Статьи из издания "История всемирной литературы: в 8 томах" - страница 14

стр.

Другой замечательный памятник протеста против ортодоксальной «премудрости» — книга, известная европейскому и русскому читателю под греческим заглавием «Екклезиаст» (это

- 296 -

слово было применено александрийскими переводчиками Библии для передачи заглавия «Кохэлэт» — «Проповедующий в собрании»). Так мог бы не без основания назвать себя неведомый книжник, живший в Иерусалиме, скорее всего, в IV в. до н. э. Образ профессионального мудреца дает и позднейшая приписка к книге: «Кроме того, что Кохэлэт был мудр, он еще и учил народ знанию; он взвешивал, испытывал и сложил множество речений (машалов). Старался Кохэлэт приискивать слова приятные, и слова истины написаны им верно» (Еккл., 12, 9—10). Однако зачин книги называет автора так — «сын Давидов, царь в Иерусалиме». Для читателя это могло значить одно — царь Соломон. Обычай приписывать сборники сентенций мудрым царям былых времен искони существовал в древнеегипетской литературе и оттуда перешел в древнееврейскую (о значении имени Соломона как собирательного псевдонима для всего сословия хахамов сказано выше, в связи с «Книгой притчей Соломоновых»). Но здесь перед нами совсем не то, что в «Книге притчей Соломоновых» или в «Песни песней». Автор не просто надписывает над книгой своей имя Соломона, но по-настоящему «входит в образ» великолепнейшего из царей Израиля, вводя неоднозначное сопряжение двух планов: исповедально-личного и легендарно-исторического. Традиционный образ Соломона сознательно взят как обобщающая парадигма для интимного жизненного опыта. Эта сознательность приема есть черта столь же необычная на общем фоне древневосточной литературы, сколь и подходящая к облику скептического мудреца, написавшего в IV или III в. до н. э. «Книгу Проповедующего в собрании».

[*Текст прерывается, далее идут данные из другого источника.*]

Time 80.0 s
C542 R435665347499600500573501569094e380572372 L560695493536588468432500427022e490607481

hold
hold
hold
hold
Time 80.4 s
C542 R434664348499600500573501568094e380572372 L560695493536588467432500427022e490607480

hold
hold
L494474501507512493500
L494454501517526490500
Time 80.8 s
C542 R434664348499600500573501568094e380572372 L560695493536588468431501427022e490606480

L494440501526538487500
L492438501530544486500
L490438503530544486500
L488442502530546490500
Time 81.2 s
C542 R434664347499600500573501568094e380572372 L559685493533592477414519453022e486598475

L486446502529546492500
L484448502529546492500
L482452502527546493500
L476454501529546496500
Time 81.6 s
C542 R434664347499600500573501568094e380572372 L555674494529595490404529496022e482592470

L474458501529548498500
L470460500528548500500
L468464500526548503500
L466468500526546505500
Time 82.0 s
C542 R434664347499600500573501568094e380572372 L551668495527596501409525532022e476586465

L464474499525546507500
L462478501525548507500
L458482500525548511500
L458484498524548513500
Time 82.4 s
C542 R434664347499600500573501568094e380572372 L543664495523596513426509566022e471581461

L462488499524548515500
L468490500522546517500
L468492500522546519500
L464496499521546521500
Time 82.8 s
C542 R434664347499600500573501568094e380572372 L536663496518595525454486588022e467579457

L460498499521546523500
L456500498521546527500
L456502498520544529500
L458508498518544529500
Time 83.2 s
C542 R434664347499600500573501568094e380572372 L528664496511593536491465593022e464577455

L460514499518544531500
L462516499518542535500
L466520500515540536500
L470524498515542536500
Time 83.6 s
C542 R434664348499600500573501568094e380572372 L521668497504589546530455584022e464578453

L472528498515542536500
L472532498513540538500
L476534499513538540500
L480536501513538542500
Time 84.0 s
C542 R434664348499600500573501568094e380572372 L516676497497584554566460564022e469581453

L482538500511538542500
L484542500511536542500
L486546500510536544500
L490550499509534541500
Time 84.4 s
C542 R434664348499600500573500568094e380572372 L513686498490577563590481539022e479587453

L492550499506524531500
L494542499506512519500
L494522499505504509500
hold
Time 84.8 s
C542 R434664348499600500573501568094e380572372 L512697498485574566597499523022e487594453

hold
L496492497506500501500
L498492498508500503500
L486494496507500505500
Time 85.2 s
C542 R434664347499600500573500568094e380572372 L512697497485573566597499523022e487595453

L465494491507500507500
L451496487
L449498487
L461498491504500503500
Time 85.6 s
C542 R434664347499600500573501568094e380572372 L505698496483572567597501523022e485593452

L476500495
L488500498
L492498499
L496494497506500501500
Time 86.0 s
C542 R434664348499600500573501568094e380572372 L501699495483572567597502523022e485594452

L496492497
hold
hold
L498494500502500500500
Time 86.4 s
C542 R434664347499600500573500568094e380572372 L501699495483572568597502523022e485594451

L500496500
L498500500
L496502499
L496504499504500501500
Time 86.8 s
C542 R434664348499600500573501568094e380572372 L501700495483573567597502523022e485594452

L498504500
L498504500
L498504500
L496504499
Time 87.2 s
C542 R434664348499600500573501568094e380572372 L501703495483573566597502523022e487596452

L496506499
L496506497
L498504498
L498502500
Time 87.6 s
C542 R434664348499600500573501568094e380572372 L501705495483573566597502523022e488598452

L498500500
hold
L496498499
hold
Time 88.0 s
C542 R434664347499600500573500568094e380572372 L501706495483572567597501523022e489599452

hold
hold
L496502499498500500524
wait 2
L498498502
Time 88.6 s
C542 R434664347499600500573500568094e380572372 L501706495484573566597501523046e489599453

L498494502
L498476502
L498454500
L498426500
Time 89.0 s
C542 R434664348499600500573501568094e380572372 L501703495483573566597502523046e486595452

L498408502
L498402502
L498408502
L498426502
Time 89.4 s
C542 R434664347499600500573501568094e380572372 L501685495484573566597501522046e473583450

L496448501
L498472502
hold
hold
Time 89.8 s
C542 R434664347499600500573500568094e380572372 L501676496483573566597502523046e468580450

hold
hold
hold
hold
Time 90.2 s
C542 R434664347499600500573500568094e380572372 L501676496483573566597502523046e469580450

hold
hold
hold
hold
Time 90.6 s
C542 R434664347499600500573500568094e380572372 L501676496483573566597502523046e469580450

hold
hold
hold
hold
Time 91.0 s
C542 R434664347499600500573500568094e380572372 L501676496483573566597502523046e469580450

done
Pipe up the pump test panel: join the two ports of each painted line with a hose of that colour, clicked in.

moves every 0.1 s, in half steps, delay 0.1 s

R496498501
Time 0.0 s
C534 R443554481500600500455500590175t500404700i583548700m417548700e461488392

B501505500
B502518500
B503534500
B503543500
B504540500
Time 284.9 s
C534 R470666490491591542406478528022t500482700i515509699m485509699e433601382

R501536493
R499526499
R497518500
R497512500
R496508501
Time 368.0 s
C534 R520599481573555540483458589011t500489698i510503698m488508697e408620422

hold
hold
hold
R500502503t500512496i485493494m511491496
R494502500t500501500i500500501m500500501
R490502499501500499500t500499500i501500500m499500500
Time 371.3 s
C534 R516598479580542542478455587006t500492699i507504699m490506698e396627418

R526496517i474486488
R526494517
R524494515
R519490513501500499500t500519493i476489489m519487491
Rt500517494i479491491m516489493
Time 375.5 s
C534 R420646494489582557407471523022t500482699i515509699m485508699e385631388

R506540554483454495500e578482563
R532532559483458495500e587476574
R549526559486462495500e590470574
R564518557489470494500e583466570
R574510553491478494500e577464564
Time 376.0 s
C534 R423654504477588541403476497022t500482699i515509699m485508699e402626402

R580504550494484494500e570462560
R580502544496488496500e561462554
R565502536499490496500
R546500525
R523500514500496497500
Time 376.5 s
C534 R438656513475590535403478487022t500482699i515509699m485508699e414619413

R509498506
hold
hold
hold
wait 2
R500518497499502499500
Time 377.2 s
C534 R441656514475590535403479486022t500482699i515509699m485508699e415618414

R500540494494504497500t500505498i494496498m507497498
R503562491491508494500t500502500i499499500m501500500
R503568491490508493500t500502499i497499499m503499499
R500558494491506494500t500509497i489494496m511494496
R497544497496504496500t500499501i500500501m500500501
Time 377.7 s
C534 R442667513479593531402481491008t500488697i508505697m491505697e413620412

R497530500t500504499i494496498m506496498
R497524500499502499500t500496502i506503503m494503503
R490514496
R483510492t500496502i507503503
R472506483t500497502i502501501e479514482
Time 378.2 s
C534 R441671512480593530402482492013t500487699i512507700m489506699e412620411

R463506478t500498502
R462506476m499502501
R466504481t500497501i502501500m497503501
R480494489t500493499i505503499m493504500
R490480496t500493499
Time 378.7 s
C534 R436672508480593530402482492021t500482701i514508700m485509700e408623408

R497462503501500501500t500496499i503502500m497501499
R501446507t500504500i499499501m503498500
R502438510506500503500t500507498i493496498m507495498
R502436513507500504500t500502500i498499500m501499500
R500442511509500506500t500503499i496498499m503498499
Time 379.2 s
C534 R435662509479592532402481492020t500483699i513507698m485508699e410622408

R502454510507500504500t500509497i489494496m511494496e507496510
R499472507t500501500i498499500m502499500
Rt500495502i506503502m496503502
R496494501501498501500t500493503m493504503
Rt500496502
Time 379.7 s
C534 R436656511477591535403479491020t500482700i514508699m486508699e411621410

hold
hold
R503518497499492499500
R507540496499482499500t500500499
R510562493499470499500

Для «Кохэлэта» боль и радость — это самое пустое и самое легкое, что только может быть, предел пустоты и легкости; «хавэл», «дуновение» (как мы бы сказали — «фук») — подул, и нет. Метафорически слово «хавэл» можно перевести «тщета» или «суета». Согласно формуле, поставленной в самом начале книги и возвращающейся на правах рефрена не менее двадцати раз, все есть «хавэл», все дуновение и суета. Казалось бы, книга, содержащая такие рассуждения, — инородное тело в составе древнееврейской литературы; можно понять исследователей, которые ищут в «Книге Проповедующего в собрании» феномен эллинистической культуры, кинико-стоическую диатрибу на языке Библии. Но присмотримся к первым строкам книги повнимательнее.

Суета сует, сказал Проповедник,

суета сует и все — суета!

Что пользы человеку от труда его,

которым он трудится под солнцем?

Поколение уходит, поколение приходит,

а земля пребывает вовеки.

Восходит солнце, заходит солнце,

возвращается вспять и вновь восходит.

Идет на юг, обращается на север,

кружит, кружит на пути своем ветер —

и на круги свои возвращается ветер.

Все реки текут в море, но не полнится море;

и от истока реки текут снова...

Что было, то будет,

что вершилось, будет вершиться,

и ничего нет нового под солнцем...

    (1, 2—7, 9)

Автор, собственно, жалуется не на что иное, как на ту самую стабильность возвращающегося к себе космоса, которая была для греческих поэтов и греческих философов источником успокоения, утешения, подчас даже восторга и экстаза. Природные циклы не радуют «Кохэлэта» своей регулярностью, но утомляют своей косностью. «Вечное возвращение», которое казалось Пифагору возвышенной тайной бытия, здесь оценено как пустая бессмыслица. Поэтому скепсис «Книги Проповедующего в собрании» есть именно иудейский, а отнюдь не эллинский скепсис; автор книги мучительно сомневается, а значит, остро нуждается не в мировой гармонии, но в мировом смысле. Его тоска — как бы подтверждение от противного той идеи поступательного целесообразного движения, которая так важна и характерна для древнееврейской литературы в целом. Постольку он остается верным ее духу.

И еще одна идея библейской ортодоксии сохраняет всю свою серьезность для этого оппонента ортодоксии: идея неизъяснимости, непостижимости, запредельности бога. Великий скептик не сомневается в боге, но он сомневается в религии как одной из разновидностей человеческой деятельности и человеческой суеты. Бог — тайна; тем больше оснований не вести себя с ним нескромно. Бог есть, но едва ли с ним можно разговаривать и что-нибудь знать о нем; его действие в мире, понятое в «Екклезиасте» почти как аналог древнекитайского «дао», есть полная противоположность человеческому действию, предел суетным усилиям что-то исправить, познать или высказать в слове.